Только ее все время чинят: рабочие в люльках повисли вдоль стеклянных стен, у подножия долбили асфальт, и какой-то ковбой в широкополой шляпе перекидывал мешки с цементом, не выпуская сигары изо рта. Тут были люди всех рас и народов, и кудрявый Портос приветствовал собрата, помахав рукой из кабины подъехавшего автокрана.
Нью-Йорк улыбнулся мне широчайшей улыбкой рекламного дантиста.
И сама мадам Тюссо доброжелательно заглянула мне в лицо, примериваясь острым восковым глазом.Америка была занята собой.
Меж уходящих в небо стен катили грузовики, похожие на паровозы.
Небольшие толпы переминались с ноги на ногу у еще не открывшихся театральных касс.
Чуть в стороне грустил кирпичный заброшенный небоскребик с ржавым водонапорным баком на крыше.
Пьяный негр, сидя на синем пластмассовом ящике из-под лимонада, проповедовал самому себе.
Видимо, у них это в крови, потому что минутой позже я повстречал другого, в длинном зеленом плаще с крупной белой надписью: «Настоящий Бог».
Ясноглазая американка поцеловала своего ясноглазого американца и облизнулась, будто съела мороженое.
Необъятные в заду джинсы прогуливали крохотные, с подворотами, джинсики.
Воспроизведенная в золоте боттичеллиевская Венера в витрине шикарного магазина демонстрировала на себе модные тряпки.
Официант за стеклом бара бережно протирал бокалы, поднося их к глазам на просвет.
А два других, крахмальных, при бабочках, везли на каталке по улице двухметровый, обернутый в целлофан и перевязанный розовой лентой сэндвич для какого-то парадного ланча – как торпеду.
И весь этот уличный шум и гам покрывал вой пожарных не то полицейских сирен, долетающий аж до верхотуры Эмпайр Стейт Билдинг.Америка, всякий знает, провинциальна.
Американцы – трогательны.
Клянусь, но знаменитый «Гитарист» Эдуарда Мане в Метрополитен-музее обут в белые кроссовки.
Американские вещи, за исключением небоскребов, ненастоящие, будто взяты из детской. Пластмассовые, бумажные – посуда, одежда, мебель, – раскрашенные в детсадовские цвета.

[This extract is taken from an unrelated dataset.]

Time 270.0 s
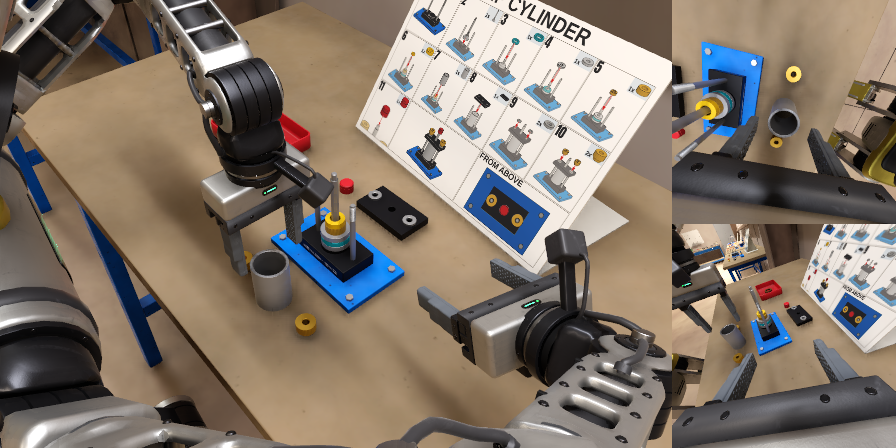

Даже автомобили кажутся воспроизведением коллекционных моделек, а не наоборот.В Америку, по крайности в эту ее часть, перебрались из Европы самые шустрые, но не самые породистые люди.

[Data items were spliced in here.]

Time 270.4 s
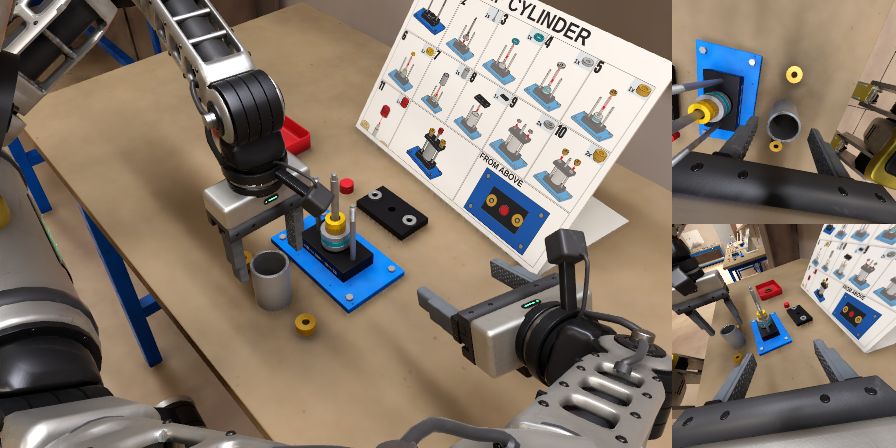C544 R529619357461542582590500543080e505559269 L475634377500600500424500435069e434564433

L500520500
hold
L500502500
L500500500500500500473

У женщин скорее крепкие, чем красивые ноги.
Масса очаровательных детей, но куда они деваются, повзрослев? Вероятно, пересаживаются в автомобили.

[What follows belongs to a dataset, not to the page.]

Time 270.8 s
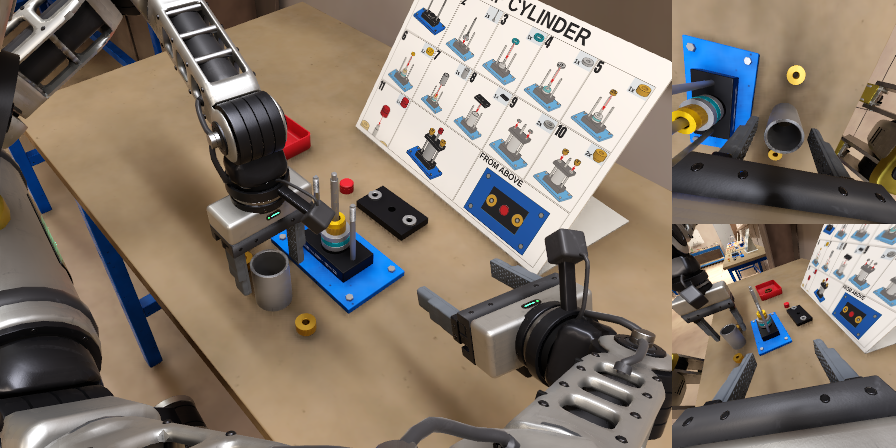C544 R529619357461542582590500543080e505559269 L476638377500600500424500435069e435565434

Другое дело африканские вожди, которых завозили целыми трюмами. Физически красивыми мне показались, главным образом, негры – правда не те, что слоняются в кирпичном Гарлеме и больше смахивают на вангоговских едоков картофеля, а чистенькие и отутюженные, с 4-й и 5-й авеню.
И уж точно лишь негритянки обладают в жизни фигурами, какие проповедует реклама женского белья.
Независимо от цвета кожи, американцы – люди с чувством достоинства.
«Рентгенологом» называет себя не только врач, но и человек при аппарате, просвечивающем портфели и сумки на входе в охраняемое здание.
А вообще-то быть американцем значит быть человеком со счетом в банке.
В обеденный час сидеть за соком в искусственном воздухе кафе.
Без конца говорить по мобильному телефону.
И платить, платить, платить по счетам.В шестичасовом автобусе я понял, что Нью-Йорк – это город клерков.
Он потому-то и лезет вверх, что уже в трехстах метрах от Бродвея начинается форменное захолустье. А сама эта часть страны на 9/10 одно нескончаемое предместье, как между Люберцами и Панками.